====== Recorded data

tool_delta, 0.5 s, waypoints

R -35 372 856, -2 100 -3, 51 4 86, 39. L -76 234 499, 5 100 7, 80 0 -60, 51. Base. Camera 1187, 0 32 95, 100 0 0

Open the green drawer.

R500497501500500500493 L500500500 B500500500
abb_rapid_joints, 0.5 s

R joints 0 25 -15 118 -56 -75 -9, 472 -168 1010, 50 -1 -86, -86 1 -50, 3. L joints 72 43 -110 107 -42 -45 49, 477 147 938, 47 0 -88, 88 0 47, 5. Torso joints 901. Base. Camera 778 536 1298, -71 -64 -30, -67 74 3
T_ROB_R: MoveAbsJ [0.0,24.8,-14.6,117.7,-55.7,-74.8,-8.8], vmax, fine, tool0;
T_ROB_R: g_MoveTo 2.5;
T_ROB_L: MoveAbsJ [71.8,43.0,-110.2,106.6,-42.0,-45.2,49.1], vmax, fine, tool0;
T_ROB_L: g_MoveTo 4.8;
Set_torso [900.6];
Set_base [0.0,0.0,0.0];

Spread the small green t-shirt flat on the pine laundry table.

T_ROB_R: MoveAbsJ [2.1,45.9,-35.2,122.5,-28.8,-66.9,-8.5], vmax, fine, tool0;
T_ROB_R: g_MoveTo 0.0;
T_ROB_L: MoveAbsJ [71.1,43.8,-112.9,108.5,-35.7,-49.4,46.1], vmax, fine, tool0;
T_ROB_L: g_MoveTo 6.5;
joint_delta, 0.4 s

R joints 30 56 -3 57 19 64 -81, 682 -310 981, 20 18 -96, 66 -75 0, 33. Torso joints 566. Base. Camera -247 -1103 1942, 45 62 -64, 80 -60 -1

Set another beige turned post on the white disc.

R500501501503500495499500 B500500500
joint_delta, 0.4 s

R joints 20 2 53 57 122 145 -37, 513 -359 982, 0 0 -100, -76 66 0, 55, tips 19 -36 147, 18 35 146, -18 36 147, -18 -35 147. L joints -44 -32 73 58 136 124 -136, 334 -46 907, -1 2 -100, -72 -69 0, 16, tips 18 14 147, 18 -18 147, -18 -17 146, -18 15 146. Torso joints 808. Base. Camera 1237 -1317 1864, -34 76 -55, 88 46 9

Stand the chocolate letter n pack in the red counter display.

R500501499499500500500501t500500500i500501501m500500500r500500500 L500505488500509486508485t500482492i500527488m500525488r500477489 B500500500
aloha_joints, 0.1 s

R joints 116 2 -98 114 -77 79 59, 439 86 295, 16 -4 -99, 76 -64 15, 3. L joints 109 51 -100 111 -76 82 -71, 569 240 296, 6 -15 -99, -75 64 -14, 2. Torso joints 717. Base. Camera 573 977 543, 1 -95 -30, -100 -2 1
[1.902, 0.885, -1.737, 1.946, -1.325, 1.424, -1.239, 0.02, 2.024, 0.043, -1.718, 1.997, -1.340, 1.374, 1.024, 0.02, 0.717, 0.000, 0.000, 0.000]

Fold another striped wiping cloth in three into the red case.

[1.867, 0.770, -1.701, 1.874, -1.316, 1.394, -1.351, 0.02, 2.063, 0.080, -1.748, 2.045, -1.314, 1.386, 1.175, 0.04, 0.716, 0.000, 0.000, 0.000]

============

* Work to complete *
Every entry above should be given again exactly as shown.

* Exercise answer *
tool_delta, 0.5 s, waypoints

R -35 372 856, -2 100 -3, 51 4 86, 39. L -76 234 499, 5 100 7, 80 0 -60, 51. Base. Camera 1187, 0 32 95, 100 0 0

Open the green drawer.

R500497501500500500493 L500500500 B500500500
abb_rapid_joints, 0.5 s

R joints 0 25 -15 118 -56 -75 -9, 472 -168 1010, 50 -1 -86, -86 1 -50, 3. L joints 72 43 -110 107 -42 -45 49, 477 147 938, 47 0 -88, 88 0 47, 5. Torso joints 901. Base. Camera 778 536 1298, -71 -64 -30, -67 74 3
T_ROB_R: MoveAbsJ [0.0,24.8,-14.6,117.7,-55.7,-74.8,-8.8], vmax, fine, tool0;
T_ROB_R: g_MoveTo 2.5;
T_ROB_L: MoveAbsJ [71.8,43.0,-110.2,106.6,-42.0,-45.2,49.1], vmax, fine, tool0;
T_ROB_L: g_MoveTo 4.8;
Set_torso [900.6];
Set_base [0.0,0.0,0.0];

Spread the small green t-shirt flat on the pine laundry table.

T_ROB_R: MoveAbsJ [2.1,45.9,-35.2,122.5,-28.8,-66.9,-8.5], vmax, fine, tool0;
T_ROB_R: g_MoveTo 0.0;
T_ROB_L: MoveAbsJ [71.1,43.8,-112.9,108.5,-35.7,-49.4,46.1], vmax, fine, tool0;
T_ROB_L: g_MoveTo 6.5;
joint_delta, 0.4 s

R joints 30 56 -3 57 19 64 -81, 682 -310 981, 20 18 -96, 66 -75 0, 33. Torso joints 566. Base. Camera -247 -1103 1942, 45 62 -64, 80 -60 -1

Set another beige turned post on the white disc.

R500501501503500495499500 B500500500
joint_delta, 0.4 s

R joints 20 2 53 57 122 145 -37, 513 -359 982, 0 0 -100, -76 66 0, 55, tips 19 -36 147, 18 35 146, -18 36 147, -18 -35 147. L joints -44 -32 73 58 136 124 -136, 334 -46 907, -1 2 -100, -72 -69 0, 16, tips 18 14 147, 18 -18 147, -18 -17 146, -18 15 146. Torso joints 808. Base. Camera 1237 -1317 1864, -34 76 -55, 88 46 9

Stand the chocolate letter n pack in the red counter display.

R500501499499500500500501t500500500i500501501m500500500r500500500 L500505488500509486508485t500482492i500527488m500525488r500477489 B500500500
aloha_joints, 0.1 s

R joints 116 2 -98 114 -77 79 59, 439 86 295, 16 -4 -99, 76 -64 15, 3. L joints 109 51 -100 111 -76 82 -71, 569 240 296, 6 -15 -99, -75 64 -14, 2. Torso joints 717. Base. Camera 573 977 543, 1 -95 -30, -100 -2 1
[1.902, 0.885, -1.737, 1.946, -1.325, 1.424, -1.239, 0.02, 2.024, 0.043, -1.718, 1.997, -1.340, 1.374, 1.024, 0.02, 0.717, 0.000, 0.000, 0.000]

Fold another striped wiping cloth in three into the red case.

[1.867, 0.770, -1.701, 1.874, -1.316, 1.394, -1.351, 0.02, 2.063, 0.080, -1.748, 2.045, -1.314, 1.386, 1.175, 0.04, 0.716, 0.000, 0.000, 0.000]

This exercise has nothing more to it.